One month later, I woke with the same pain I’d had at the first. Depression doesn’t even begin to say how I felt about that. Happily, though, the next night was the meeting time of our prayer group. One of the men, a doctor, said to me, “Sandra, you look so tired tonight. What’s up?” I told the group what I was going through. They all prayed for me, but when we got up to have a snack and return home, the doctor came over to me with another man. “Would you allow us to lay hands on you and pray in tongues over you?” I agreed; I was ready to try anything. They began to pray over me, and one of the two slipped into praying in tongues. It was the strangest vocalization I’d ever heard. Instead of flowing, it contained a hard CLICK! at intervals. It was distracting; I kept wondering what kind of language that could be.
When they were done praying, the doctor told me to give my pain to Jesus. In my mind, I looked at Jesus on the cross and silently said, “No, I will not give you any more pain. You have already suffered because of who I used to be.” And the pain stopped. I could turn my head, lift my arm. I was so shocked that all I could say was “Thank you!” over and over.

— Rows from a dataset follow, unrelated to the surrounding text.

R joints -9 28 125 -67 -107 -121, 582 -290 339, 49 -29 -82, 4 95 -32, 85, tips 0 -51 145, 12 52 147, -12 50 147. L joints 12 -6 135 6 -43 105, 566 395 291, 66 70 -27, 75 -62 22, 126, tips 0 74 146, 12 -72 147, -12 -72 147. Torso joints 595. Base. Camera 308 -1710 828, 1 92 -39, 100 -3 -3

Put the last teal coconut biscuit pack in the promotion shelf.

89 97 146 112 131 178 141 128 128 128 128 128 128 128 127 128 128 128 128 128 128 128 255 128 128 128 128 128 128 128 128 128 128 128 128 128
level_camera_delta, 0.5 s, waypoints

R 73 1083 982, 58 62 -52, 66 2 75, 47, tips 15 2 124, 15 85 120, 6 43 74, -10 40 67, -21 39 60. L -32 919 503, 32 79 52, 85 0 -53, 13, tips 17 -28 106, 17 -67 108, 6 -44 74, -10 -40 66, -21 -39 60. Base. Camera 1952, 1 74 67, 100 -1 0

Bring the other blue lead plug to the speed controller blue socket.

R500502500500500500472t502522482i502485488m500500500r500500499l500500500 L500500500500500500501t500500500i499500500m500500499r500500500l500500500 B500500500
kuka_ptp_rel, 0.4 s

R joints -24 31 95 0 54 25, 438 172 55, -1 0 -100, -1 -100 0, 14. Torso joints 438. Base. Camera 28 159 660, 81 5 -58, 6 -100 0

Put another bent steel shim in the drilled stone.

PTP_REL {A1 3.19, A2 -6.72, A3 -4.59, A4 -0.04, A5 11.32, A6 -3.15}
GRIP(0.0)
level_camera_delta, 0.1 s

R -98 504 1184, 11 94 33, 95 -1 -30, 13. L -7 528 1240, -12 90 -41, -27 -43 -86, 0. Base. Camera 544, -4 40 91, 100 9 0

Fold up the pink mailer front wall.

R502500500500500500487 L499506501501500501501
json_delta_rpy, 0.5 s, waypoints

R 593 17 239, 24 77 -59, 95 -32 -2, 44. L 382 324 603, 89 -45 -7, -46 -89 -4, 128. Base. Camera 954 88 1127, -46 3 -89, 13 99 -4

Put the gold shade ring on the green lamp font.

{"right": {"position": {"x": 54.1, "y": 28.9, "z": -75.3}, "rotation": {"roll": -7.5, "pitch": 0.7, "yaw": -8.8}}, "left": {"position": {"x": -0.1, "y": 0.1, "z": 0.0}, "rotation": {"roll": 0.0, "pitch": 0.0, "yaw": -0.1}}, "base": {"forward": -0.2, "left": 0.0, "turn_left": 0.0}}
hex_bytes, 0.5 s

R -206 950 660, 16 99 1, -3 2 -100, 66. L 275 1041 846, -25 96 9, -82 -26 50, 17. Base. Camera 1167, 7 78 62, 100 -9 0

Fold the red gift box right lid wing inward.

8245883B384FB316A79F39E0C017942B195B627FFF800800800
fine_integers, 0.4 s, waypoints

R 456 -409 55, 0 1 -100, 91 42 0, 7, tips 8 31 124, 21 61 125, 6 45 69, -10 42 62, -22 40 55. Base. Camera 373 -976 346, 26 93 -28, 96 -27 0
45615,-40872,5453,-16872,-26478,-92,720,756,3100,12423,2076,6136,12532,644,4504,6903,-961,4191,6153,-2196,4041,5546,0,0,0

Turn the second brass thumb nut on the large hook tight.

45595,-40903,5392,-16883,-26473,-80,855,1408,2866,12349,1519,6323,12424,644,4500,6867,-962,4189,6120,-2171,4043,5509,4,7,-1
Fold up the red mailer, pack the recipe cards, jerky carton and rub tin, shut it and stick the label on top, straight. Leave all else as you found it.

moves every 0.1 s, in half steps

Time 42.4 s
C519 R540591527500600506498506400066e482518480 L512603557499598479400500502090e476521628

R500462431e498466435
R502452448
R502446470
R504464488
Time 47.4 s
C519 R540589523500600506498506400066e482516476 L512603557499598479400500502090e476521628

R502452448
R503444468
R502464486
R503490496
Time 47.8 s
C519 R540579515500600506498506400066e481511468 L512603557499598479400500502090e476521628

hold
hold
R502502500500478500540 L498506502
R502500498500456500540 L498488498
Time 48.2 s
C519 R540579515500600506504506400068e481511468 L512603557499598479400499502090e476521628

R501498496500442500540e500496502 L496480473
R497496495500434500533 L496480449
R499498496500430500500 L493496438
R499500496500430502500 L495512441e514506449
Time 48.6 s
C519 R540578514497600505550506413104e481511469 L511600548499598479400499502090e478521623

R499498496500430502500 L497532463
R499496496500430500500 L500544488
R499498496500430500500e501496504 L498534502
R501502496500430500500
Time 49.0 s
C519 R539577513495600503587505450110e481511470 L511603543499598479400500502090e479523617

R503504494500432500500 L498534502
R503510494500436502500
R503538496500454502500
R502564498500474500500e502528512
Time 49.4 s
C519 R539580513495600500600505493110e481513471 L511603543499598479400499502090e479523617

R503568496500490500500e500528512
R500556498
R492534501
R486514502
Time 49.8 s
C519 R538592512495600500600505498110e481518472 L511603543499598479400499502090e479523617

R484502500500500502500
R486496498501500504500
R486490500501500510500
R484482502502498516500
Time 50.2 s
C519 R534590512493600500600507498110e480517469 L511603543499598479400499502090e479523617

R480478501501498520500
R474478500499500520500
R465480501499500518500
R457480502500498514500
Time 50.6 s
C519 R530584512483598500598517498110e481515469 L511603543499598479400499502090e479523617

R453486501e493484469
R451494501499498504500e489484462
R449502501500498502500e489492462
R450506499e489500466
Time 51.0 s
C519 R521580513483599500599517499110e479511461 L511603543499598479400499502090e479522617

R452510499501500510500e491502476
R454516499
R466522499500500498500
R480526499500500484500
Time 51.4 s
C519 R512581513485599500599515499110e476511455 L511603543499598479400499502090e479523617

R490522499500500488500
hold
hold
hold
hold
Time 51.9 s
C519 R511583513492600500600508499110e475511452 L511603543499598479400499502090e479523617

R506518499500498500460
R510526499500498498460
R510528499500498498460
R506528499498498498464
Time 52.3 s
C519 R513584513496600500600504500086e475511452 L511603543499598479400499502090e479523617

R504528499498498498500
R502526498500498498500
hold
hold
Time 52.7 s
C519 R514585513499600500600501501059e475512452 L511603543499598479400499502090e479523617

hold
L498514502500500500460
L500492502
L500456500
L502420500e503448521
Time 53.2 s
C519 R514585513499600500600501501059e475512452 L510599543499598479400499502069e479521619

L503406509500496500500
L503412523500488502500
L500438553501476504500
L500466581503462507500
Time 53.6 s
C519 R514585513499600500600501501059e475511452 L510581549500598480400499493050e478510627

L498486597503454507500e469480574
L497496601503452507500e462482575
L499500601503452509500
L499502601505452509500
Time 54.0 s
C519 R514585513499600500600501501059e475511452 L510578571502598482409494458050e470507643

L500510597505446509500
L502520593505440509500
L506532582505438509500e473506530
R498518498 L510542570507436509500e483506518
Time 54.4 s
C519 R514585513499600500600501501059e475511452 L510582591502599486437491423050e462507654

A few months later, my husband was in the living room, watching television. I was a few feet away, cleaning the kitchen. Suddenly I stopped dead. Someone on the TV was speaking that language that the doctor had been speaking over me when I was healed! I walked into the room, my eyes and ears tuned to what was happening on the screen. “What language is that man speaking?” I asked. “Don’t remember,” my husband said. Then he turned to look directly at me. “Is that what that guy in your prayer group was speaking?” All I could do was nod my head. I later found out that there are nine or ten different languages in south and east Africa that include “click consonants” as they are called. I never did find out which one it was, but it doesn’t matter. My pain was gone. Today, I do regularly exercise my neck so that the muscles can keep the badly damaged vertebrae in my neck properly aligned, but I have never again had to be hospitalized for the pain and paralysis I suffered at first... for which I thank God and the man who let God use him for my healing and my faith.
John 20:19-23
John’s gospel is often called “the mystic gospel,” because of its focus on the pre-existent and resurrected Christ rather than on Jesus the man. Today’s text is one of those that leads to that title. It’s a simple little story, easily understood if you don’t think about it too much.
It’s not a ghost story. Jesus didn’t appear as a filmy, watery sort of apparition. He was apparently in solid form: “Jesus came and stood among them and said, ‘Peace be with you.’ ” It’s the standard greeting in his country at that time. “Ave Maria.” “Hail to you all!” “Benedicte!” They’re all the same, something you say when meeting with someone you know but have been away from for a while.
“After he said this, he showed them his hands and his side.” Luke also has Jesus still wounded. He has not been healed of the blows he received. And yet they apparently aren’t painful. John seems to be saying that the wounds are sort of an identifying mark, so that the disciples will recognize Jesus. After all, he has just suddenly appeared with them in a locked room. But with whom could they confuse him?
We know that Mary Magdalen didn’t recognize Jesus the first time she saw him, there in the garden. It was only when he said her name that she cried out “My Teacher!”
We know that the two disciples on the way to Emmaus didn’t recognize him at any point along the road, with him expounding the scriptures. It was only when he broke the bread and started to hand it to them that they recognized him, and then he disappeared.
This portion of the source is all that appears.